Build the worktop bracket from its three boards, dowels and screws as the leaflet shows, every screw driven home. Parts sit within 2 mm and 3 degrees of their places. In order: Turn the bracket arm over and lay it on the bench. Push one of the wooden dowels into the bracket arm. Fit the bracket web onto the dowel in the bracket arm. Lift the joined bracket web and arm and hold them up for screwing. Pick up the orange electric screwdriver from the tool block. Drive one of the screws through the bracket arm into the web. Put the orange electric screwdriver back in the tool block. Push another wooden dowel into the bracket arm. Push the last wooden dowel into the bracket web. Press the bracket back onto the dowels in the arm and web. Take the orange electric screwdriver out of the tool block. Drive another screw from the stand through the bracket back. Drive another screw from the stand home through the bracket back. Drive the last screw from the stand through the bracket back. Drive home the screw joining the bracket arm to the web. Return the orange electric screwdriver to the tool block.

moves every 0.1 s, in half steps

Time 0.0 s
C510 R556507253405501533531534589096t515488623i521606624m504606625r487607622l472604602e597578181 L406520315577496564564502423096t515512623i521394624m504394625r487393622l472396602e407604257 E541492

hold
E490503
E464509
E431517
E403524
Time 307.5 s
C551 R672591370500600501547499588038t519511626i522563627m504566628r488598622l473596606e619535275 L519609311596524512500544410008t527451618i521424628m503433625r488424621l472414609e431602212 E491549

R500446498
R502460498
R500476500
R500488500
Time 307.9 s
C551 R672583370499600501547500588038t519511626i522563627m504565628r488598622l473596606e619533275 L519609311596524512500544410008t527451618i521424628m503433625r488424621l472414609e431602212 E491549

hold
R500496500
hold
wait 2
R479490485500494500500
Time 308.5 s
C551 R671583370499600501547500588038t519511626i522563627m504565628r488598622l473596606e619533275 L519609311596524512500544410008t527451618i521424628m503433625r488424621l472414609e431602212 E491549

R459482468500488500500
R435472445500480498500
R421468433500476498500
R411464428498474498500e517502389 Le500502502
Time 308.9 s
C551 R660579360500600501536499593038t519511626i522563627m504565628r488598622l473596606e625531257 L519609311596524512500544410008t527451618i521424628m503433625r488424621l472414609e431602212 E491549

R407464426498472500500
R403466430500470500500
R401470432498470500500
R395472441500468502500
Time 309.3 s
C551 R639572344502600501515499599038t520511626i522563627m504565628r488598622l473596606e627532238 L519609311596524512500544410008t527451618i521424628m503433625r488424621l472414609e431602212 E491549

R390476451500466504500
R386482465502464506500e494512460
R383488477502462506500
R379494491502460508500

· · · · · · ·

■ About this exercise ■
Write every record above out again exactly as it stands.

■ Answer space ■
Build the worktop bracket from its three boards, dowels and screws as the leaflet shows, every screw driven home. Parts sit within 2 mm and 3 degrees of their places. In order: Turn the bracket arm over and lay it on the bench. Push one of the wooden dowels into the bracket arm. Fit the bracket web onto the dowel in the bracket arm. Lift the joined bracket web and arm and hold them up for screwing. Pick up the orange electric screwdriver from the tool block. Drive one of the screws through the bracket arm into the web. Put the orange electric screwdriver back in the tool block. Push another wooden dowel into the bracket arm. Push the last wooden dowel into the bracket web. Press the bracket back onto the dowels in the arm and web. Take the orange electric screwdriver out of the tool block. Drive another screw from the stand through the bracket back. Drive another screw from the stand home through the bracket back. Drive the last screw from the stand through the bracket back. Drive home the screw joining the bracket arm to the web. Return the orange electric screwdriver to the tool block.

moves every 0.1 s, in half steps

Time 0.0 s
C510 R556507253405501533531534589096t515488623i521606624m504606625r487607622l472604602e597578181 L406520315577496564564502423096t515512623i521394624m504394625r487393622l472396602e407604257 E541492

hold
E490503
E464509
E431517
E403524
Time 307.5 s
C551 R672591370500600501547499588038t519511626i522563627m504566628r488598622l473596606e619535275 L519609311596524512500544410008t527451618i521424628m503433625r488424621l472414609e431602212 E491549

R500446498
R502460498
R500476500
R500488500
Time 307.9 s
C551 R672583370499600501547500588038t519511626i522563627m504565628r488598622l473596606e619533275 L519609311596524512500544410008t527451618i521424628m503433625r488424621l472414609e431602212 E491549

hold
R500496500
hold
wait 2
R479490485500494500500
Time 308.5 s
C551 R671583370499600501547500588038t519511626i522563627m504565628r488598622l473596606e619533275 L519609311596524512500544410008t527451618i521424628m503433625r488424621l472414609e431602212 E491549

R459482468500488500500
R435472445500480498500
R421468433500476498500
R411464428498474498500e517502389 Le500502502
Time 308.9 s
C551 R660579360500600501536499593038t519511626i522563627m504565628r488598622l473596606e625531257 L519609311596524512500544410008t527451618i521424628m503433625r488424621l472414609e431602212 E491549

R407464426498472500500
R403466430500470500500
R401470432498470500500
R395472441500468502500
Time 309.3 s
C551 R639572344502600501515499599038t520511626i522563627m504565628r488598622l473596606e627532238 L519609311596524512500544410008t527451618i521424628m503433625r488424621l472414609e431602212 E491549

R390476451500466504500
R386482465502464506500e494512460
R383488477502462506500
R379494491502460508500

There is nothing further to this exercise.